更年期によるカラダの不調で、仕事に及んだマイナスの影響を指す。流し見をしていたNHKのニュース番組から聞こえてきたこの言葉にハッとし、作業していた手を止めてしまった。かつて私も「更年期ロス」で、仕事を切られ、さらには離婚にまで至った経験があるからだ。

更年期とは、閉経を挟んだ10年間を指す。日本人女性の閉経の平均年齢は50歳前後と言われているが個人差があり、まれに30代で閉経してしまう人もいる。更年期は女性ホルモンの一種であるエストロゲンの急激な減少によって、ホットフラッシュや肩こりや不眠といった、さまざまな不調がカラダに表れる。これらが更年期障害と言われる症状だ。

かつて更年期は公にすることが少なかったが、今ではニュース番組で更年期ロスの特集が組まれたり、著名人が自身の更年期の体験を語ったりする時代になった。しかし、一般人にとって更年期は、まだ「秘するもの」なのかもしれない。

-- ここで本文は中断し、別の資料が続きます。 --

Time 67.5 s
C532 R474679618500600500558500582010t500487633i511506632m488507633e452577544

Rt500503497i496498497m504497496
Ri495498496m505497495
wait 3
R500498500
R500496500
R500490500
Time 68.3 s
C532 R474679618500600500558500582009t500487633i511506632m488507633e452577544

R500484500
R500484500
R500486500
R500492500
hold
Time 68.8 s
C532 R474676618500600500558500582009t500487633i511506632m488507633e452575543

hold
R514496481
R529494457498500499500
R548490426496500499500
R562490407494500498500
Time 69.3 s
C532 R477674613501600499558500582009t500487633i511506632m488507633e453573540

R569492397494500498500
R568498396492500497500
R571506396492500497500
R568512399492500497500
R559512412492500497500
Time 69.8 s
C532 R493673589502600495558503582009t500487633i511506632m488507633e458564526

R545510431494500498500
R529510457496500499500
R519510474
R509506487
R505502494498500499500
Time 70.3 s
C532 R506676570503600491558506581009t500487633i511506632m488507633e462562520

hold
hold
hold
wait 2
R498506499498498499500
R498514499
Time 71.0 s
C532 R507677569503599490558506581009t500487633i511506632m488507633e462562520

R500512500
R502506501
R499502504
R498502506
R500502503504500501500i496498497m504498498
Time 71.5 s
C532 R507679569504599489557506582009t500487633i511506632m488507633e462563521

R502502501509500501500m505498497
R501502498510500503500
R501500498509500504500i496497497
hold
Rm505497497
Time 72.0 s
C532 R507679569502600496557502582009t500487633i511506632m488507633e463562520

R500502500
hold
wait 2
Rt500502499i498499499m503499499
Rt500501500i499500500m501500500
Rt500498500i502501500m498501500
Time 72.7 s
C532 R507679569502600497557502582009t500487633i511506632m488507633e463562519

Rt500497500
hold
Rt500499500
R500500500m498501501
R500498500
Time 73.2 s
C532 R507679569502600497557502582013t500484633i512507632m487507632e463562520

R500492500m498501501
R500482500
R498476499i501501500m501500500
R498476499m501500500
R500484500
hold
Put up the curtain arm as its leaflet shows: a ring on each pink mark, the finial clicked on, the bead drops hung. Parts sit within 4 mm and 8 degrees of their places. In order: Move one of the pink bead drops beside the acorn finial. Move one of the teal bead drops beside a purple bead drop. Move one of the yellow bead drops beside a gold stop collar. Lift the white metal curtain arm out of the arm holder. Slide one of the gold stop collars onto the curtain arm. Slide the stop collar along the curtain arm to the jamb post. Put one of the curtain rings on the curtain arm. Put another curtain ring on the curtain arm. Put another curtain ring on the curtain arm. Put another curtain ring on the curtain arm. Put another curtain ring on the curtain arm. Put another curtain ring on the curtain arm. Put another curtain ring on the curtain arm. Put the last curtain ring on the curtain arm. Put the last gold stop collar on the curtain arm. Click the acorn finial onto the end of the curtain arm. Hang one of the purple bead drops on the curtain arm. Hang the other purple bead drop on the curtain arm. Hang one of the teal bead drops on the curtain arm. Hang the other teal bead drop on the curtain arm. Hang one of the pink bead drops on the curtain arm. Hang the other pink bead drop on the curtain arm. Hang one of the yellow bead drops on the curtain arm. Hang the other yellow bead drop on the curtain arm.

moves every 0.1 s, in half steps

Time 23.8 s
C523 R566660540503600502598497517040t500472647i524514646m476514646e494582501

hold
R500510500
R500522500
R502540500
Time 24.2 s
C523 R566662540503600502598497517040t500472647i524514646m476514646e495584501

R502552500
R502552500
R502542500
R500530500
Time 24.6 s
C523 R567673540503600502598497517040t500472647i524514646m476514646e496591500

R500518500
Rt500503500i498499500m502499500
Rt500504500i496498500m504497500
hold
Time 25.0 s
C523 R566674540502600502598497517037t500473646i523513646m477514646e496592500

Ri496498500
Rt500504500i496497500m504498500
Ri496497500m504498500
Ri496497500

番組内で使用されたNHK「更年期と仕事に関する調査2021」に先立つスクリーニング調査(29~59歳の女性3万人が対象)によると、更年期の症状を感じた際、婦人科を受診した人は40代、50代ともに約3割という結果がそれを物語っている。

取材中、突然顔から滝のような汗が…

これはあくまで推測だが、「更年期は恥ずかしい」という思いが根底にあるのに加え、「婦人科は敷居が高い」と思い込んでいる人が多いように思う。実際、私もそうだった。30代半ばと、人よりも早くに更年期の症状を感じていたが、「婦人科は妊婦が受診する医療機関」というイメージが強く、受診するまで数年間かかってしまった。そして、受診してわかった。心身に影響をきたすつらい症状の原因は、若年性更年期によるものだったということが。